Here is the real takeaway from the study. Americans seem to be in agreement that the Bush's were bad at Presidenting. And that the only president that Republicans are proud of is Ronald Reagan. Everything else seems to be noise.
Unit2Sucks said:
I think it's garbage because the "denominator" (if you will) differs depending on the age of the survey respondent. Obama gets better marks than Kennedy, for example, yet people who were actually alive during Kennedy's presidency rate him higher.
The politico article, by the way, would lead one to believe that 44% of people surveyed consider Obama to be the best or second best of recent presidents but the question is based on the responden's lifetime. Pew doesn't disclose the age mix so depending on how representative the various groups are of the population at large, this could wildly unrepresentative. They called up households and asked for the youngest person in the house. Unless I missed it, they aren't correcting to reflect the age mix in this country so if for whatever reason they got a hold of a lot of millennials, Obama will seem more popular - in large part because he had less competition amongst younger people who've been alive for fewer presidents.
It's a weird way to ask a question and the result is basically meaningless because the respondents are essentially answering different questions.
Quote:
It's high time we called Trump by his real name -- traitor, perhaps our country's worst traitor ever.
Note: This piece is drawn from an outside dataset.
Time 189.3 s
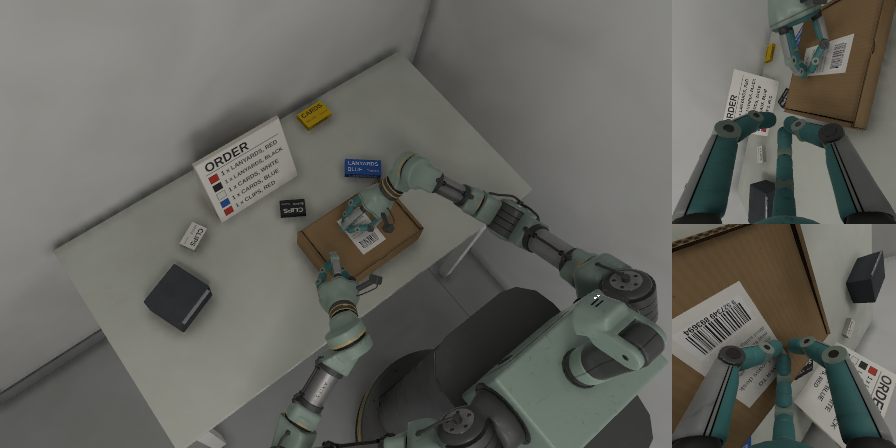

I speak not of his attack on our allies, his appeasement of our adversaries, his assault on the press, his coddling of racists, his repulsive misogyny, his rampant corruption, his terrible cronyism, his brazen nepotism, his abuse of children, his obstruction of justice, his contempt for our justice system, or his war on the environment. I speak of his systematic destruction of our economy.
Trump is hell bent on engineering a complete meltdown of U.S. trade. This will do enormous and lasting damage to our economy, not to mention our international relations. According to the Business Round Table, more than one in five U.S. jobs are directly supported by international trade. U.S. exports and imports now total 30 percent of U.S. GDP -- roughly $6 trillion.